Gestational Diabetes Is Associated with Subsequent Heart Problems

As a result of a comprehensive and long-term study, it is thought that even if the blood sugar levels of women who develop diabetes due to pregnancy return to normal at the end of pregnancy, the fact that they have diabetes during pregnancy is associated with heart health problems later in life. This means that doctors who monitor the heart health of women who have had diabetes during pregnancy should be more careful.

The data used in the research published in the journal Circulation, It was convened as part of the CARDIA Study project, designed to monitor the heart health of young adults in the United States. In the project, which started in 1985, data belonging to equal numbers of white and black people between the ages of 18-30 were obtained from four cities. After 25 years of monitoring of the participants, the researchers focused on a form of hardening of the arteries known as coronary artery calcification (CAC), a sign of future heart disease.

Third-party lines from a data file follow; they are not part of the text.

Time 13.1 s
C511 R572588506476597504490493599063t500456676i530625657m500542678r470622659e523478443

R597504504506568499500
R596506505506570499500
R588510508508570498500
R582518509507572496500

More than a thousand the participants gave birth during the CARDIA project. 139 of these women had gestational diabetes, which is usually temporary during pregnancy. About a quarter of women who had gestational diabetes (34 women) had CAC later in the period, even if their blood glucose levels returned to normal at the end of pregnancy. In women who did not have gestational diabetes, the incidence of CAC (in 149 of 994 people, ie about 15%) was lower.

Rather than show a causal relationship between gestational diabetes and CAC, the results suggest that the two are related. However, researchers have found that some changes in blood vessels during pregnancy diabetes have an impact on heart health later on.
He states that it is possible to be. Although a direct cause and effect relationship is not shown, the results of the research highlight the importance of keeping blood sugar under control.